By Carola Hoyos, Chief energy correspondent
Published: April 16 2007 08:38 | Last updated: April 16 2007 08:38

Opec, the oil cartel, on Monday softened its policy to withold oil from the market, saying it would supply more if necessary.

Mohammed al-Hamli, president of the Organisation of the Petroleum Exporting Countries, which supplies about 40 per cent of the world’s oil, reiterated: ”Oil supply is adequate. The market is well-supplied.”

But he added: ”We are ready to supply more if the market needs more.”

The group agreed to maintain the 1.7m barrel a day cuts it decided late last year. But since then international oil prices have rallied, with Brent, the UK benchmark, gaining $10 to trade at around $70 a barrel, well above Opec’s stated aim of $60 a barrel prices.

US oil prices have also risen, but have remained lower than those in Europe. Nevertheless, inventories are far from flush and analysts are warning that demand will grow as the summer driving season aproaches.

Saudi Arabia, Opec’s most influential member, is also keen to maintain a good relationship with its biggest customers, especially the US.

Saudi’s King Abdullah at the weekend used his annual remarks to the unelected Consultative Council, or parliament, to reiterate the kingdom’s long-term intention to remain the world’s largest oil producer.

He said Saudi Arabia was ”seeking to increase its oil production capacity so that it can meet its commitments for national growth and the demands of the international economies.”

He added Riyadh was ”aware of its international responsibilities and is working to create fair prices to this resource that take into consideration the interests of the producer and the consumer.”

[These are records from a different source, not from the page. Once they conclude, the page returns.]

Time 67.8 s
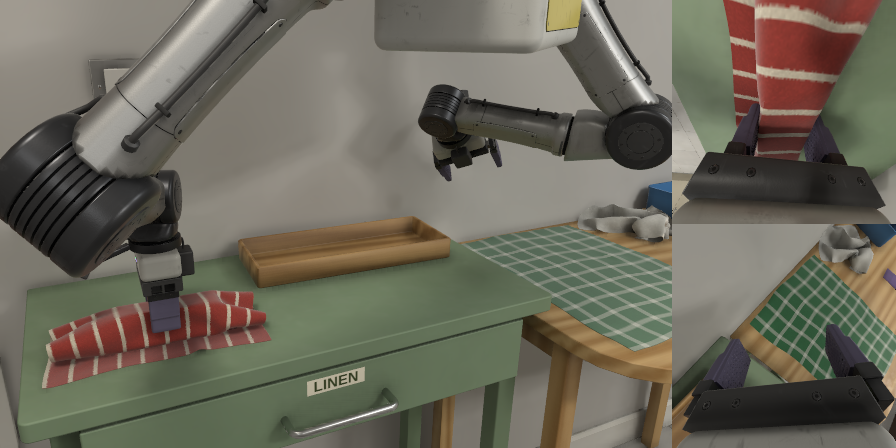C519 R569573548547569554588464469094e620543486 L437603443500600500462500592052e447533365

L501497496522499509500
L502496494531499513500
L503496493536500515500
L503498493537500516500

The United Arab Emirates, another Opec country intent on remaining an important energy supplier, at the weekend bucked the growing industry trend of barring international investment, by attracting bids from the world’s biggest international oil companies to develop a $10bn gas project.

BP, headquartered in London, and Anglo-Dutch Royal Dutch Shell on Sunday both said they had bid to develop the large, technically complicated sour gas deposits of the Shah and Bab fields, while Total of France, the US’s ConocoPhillips andd Occidental Petroleum were also in the running, according to Dow Jones.

Meanwhile, half way around the world, Hugo Chavez, president of Venezuela, also an Opec member, is hosting an energy summit he is already using as a platform to spread his anti-US message.

Hosting nearly a dozen heads of state, Mr Chavez, said on the eve of the meeting: ”Gradually the US empire will end up a paper tiger and we the peoples of Latin America will become true tigers of steel.”

Last week Mr Chavez, who is wresting control of Venezuela’s oil fields back from international oil companies, said he would use the military to make the transition. The remark was seen as a populist slogan rather than a threat to use force.